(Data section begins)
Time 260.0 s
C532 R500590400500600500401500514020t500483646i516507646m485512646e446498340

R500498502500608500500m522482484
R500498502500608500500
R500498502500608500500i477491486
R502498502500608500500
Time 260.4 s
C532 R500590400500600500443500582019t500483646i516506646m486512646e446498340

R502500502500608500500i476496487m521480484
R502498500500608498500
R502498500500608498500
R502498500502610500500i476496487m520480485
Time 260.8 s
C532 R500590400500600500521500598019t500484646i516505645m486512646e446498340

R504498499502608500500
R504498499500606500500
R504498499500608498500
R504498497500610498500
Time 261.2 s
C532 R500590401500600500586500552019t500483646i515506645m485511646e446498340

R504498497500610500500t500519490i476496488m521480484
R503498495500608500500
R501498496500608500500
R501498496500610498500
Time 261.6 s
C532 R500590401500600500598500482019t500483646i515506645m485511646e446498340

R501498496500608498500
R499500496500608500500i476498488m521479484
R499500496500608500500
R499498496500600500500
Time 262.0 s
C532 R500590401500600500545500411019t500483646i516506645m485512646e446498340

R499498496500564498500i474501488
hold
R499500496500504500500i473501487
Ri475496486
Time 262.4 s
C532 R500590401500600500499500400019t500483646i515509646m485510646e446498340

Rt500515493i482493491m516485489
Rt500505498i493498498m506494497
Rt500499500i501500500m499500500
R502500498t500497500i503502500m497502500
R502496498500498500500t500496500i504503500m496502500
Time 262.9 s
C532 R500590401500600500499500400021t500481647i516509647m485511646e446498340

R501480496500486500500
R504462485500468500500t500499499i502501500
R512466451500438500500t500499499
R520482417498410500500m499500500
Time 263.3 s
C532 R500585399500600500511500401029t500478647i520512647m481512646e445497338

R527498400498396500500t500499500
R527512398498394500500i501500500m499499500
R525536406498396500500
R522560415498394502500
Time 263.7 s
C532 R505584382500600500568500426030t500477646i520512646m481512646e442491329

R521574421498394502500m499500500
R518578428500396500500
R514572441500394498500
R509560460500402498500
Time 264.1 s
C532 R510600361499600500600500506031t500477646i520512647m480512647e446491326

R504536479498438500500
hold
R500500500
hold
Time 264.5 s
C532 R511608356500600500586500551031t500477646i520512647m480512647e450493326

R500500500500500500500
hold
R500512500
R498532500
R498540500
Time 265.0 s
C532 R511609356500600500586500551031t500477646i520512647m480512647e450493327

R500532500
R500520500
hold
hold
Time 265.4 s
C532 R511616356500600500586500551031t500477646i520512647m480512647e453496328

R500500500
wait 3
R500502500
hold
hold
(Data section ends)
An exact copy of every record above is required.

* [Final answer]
Time 260.0 s
C532 R500590400500600500401500514020t500483646i516507646m485512646e446498340

R500498502500608500500m522482484
R500498502500608500500
R500498502500608500500i477491486
R502498502500608500500
Time 260.4 s
C532 R500590400500600500443500582019t500483646i516506646m486512646e446498340

R502500502500608500500i476496487m521480484
R502498500500608498500
R502498500500608498500
R502498500502610500500i476496487m520480485
Time 260.8 s
C532 R500590400500600500521500598019t500484646i516505645m486512646e446498340

R504498499502608500500
R504498499500606500500
R504498499500608498500
R504498497500610498500
Time 261.2 s
C532 R500590401500600500586500552019t500483646i515506645m485511646e446498340

R504498497500610500500t500519490i476496488m521480484
R503498495500608500500
R501498496500608500500
R501498496500610498500
Time 261.6 s
C532 R500590401500600500598500482019t500483646i515506645m485511646e446498340

R501498496500608498500
R499500496500608500500i476498488m521479484
R499500496500608500500
R499498496500600500500
Time 262.0 s
C532 R500590401500600500545500411019t500483646i516506645m485512646e446498340

R499498496500564498500i474501488
hold
R499500496500504500500i473501487
Ri475496486
Time 262.4 s
C532 R500590401500600500499500400019t500483646i515509646m485510646e446498340

Rt500515493i482493491m516485489
Rt500505498i493498498m506494497
Rt500499500i501500500m499500500
R502500498t500497500i503502500m497502500
R502496498500498500500t500496500i504503500m496502500
Time 262.9 s
C532 R500590401500600500499500400021t500481647i516509647m485511646e446498340

R501480496500486500500
R504462485500468500500t500499499i502501500
R512466451500438500500t500499499
R520482417498410500500m499500500
Time 263.3 s
C532 R500585399500600500511500401029t500478647i520512647m481512646e445497338

R527498400498396500500t500499500
R527512398498394500500i501500500m499499500
R525536406498396500500
R522560415498394502500
Time 263.7 s
C532 R505584382500600500568500426030t500477646i520512646m481512646e442491329

R521574421498394502500m499500500
R518578428500396500500
R514572441500394498500
R509560460500402498500
Time 264.1 s
C532 R510600361499600500600500506031t500477646i520512647m480512647e446491326

R504536479498438500500
hold
R500500500
hold
Time 264.5 s
C532 R511608356500600500586500551031t500477646i520512647m480512647e450493326

R500500500500500500500
hold
R500512500
R498532500
R498540500
Time 265.0 s
C532 R511609356500600500586500551031t500477646i520512647m480512647e450493327

R500532500
R500520500
hold
hold
Time 265.4 s
C532 R511616356500600500586500551031t500477646i520512647m480512647e453496328

R500500500
wait 3
R500502500
hold
hold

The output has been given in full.